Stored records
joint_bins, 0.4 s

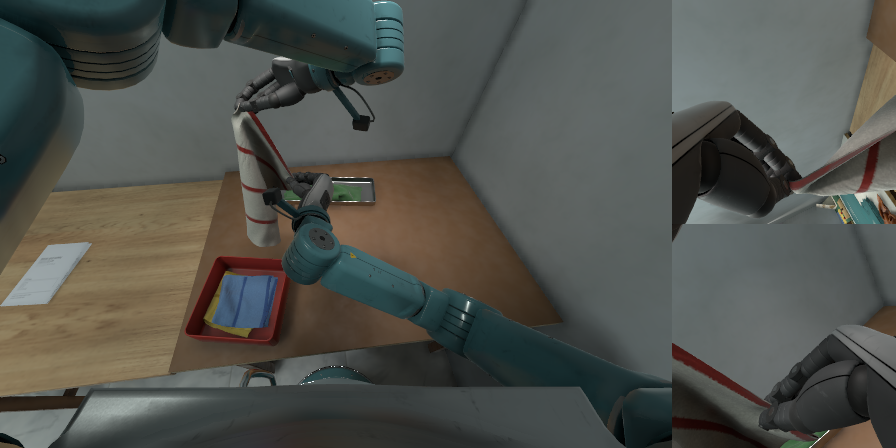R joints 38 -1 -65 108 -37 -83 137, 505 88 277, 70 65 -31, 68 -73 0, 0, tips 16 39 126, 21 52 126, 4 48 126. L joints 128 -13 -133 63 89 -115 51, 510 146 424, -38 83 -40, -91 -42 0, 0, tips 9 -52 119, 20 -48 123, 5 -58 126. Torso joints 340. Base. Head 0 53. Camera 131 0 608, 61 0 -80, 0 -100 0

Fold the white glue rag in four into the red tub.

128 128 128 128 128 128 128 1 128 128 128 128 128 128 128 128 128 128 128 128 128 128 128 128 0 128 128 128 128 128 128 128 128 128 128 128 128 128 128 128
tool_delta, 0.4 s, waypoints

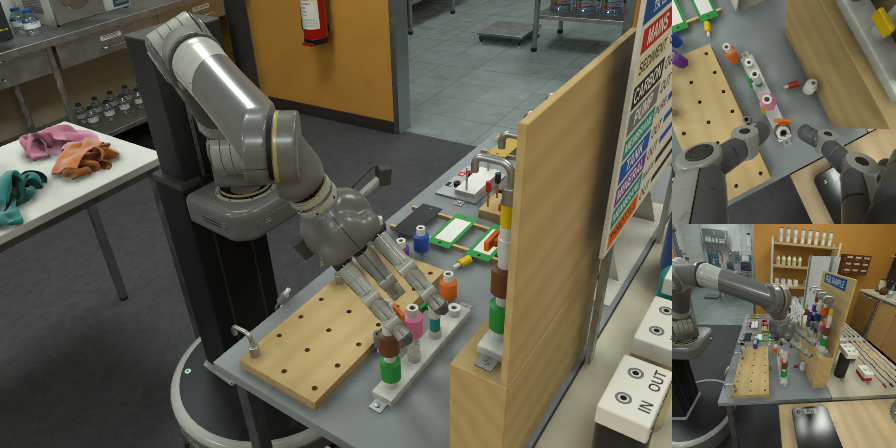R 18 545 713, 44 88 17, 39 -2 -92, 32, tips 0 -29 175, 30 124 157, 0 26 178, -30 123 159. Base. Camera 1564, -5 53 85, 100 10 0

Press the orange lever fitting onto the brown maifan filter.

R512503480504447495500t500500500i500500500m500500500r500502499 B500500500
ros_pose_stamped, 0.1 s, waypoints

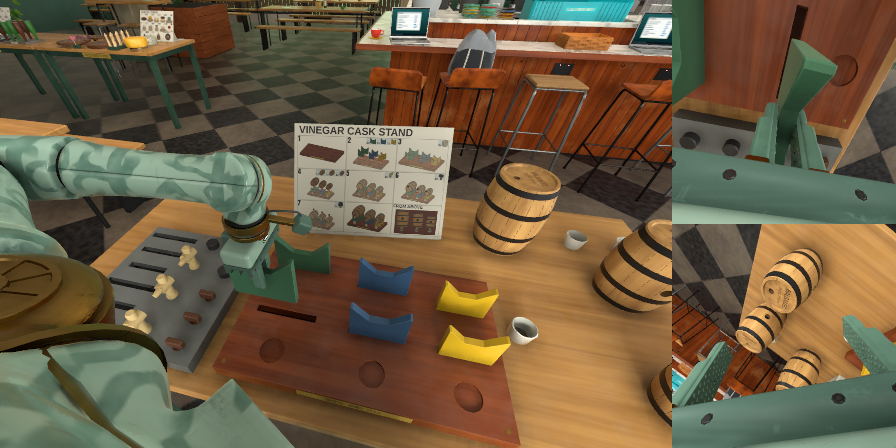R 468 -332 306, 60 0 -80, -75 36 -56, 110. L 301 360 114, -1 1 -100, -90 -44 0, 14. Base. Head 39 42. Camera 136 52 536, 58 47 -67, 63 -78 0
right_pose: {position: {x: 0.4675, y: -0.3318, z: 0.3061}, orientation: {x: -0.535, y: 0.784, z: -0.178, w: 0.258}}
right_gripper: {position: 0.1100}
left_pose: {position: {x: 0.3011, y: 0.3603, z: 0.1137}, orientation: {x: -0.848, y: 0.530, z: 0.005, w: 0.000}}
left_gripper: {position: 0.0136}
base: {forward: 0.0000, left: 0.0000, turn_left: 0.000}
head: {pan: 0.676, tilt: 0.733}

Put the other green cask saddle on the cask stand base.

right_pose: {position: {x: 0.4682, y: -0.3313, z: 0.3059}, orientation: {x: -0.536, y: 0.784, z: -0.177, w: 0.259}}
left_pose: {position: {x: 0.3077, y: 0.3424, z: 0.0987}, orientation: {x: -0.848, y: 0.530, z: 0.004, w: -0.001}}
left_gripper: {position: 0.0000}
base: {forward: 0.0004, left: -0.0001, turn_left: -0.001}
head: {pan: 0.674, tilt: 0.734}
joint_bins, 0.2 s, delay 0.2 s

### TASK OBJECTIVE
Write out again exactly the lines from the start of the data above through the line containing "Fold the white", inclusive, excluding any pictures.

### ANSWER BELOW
joint_bins, 0.4 s

R joints 38 -1 -65 108 -37 -83 137, 505 88 277, 70 65 -31, 68 -73 0, 0, tips 16 39 126, 21 52 126, 4 48 126. L joints 128 -13 -133 63 89 -115 51, 510 146 424, -38 83 -40, -91 -42 0, 0, tips 9 -52 119, 20 -48 123, 5 -58 126. Torso joints 340. Base. Head 0 53. Camera 131 0 608, 61 0 -80, 0 -100 0

Fold the white glue rag in four into the red tub.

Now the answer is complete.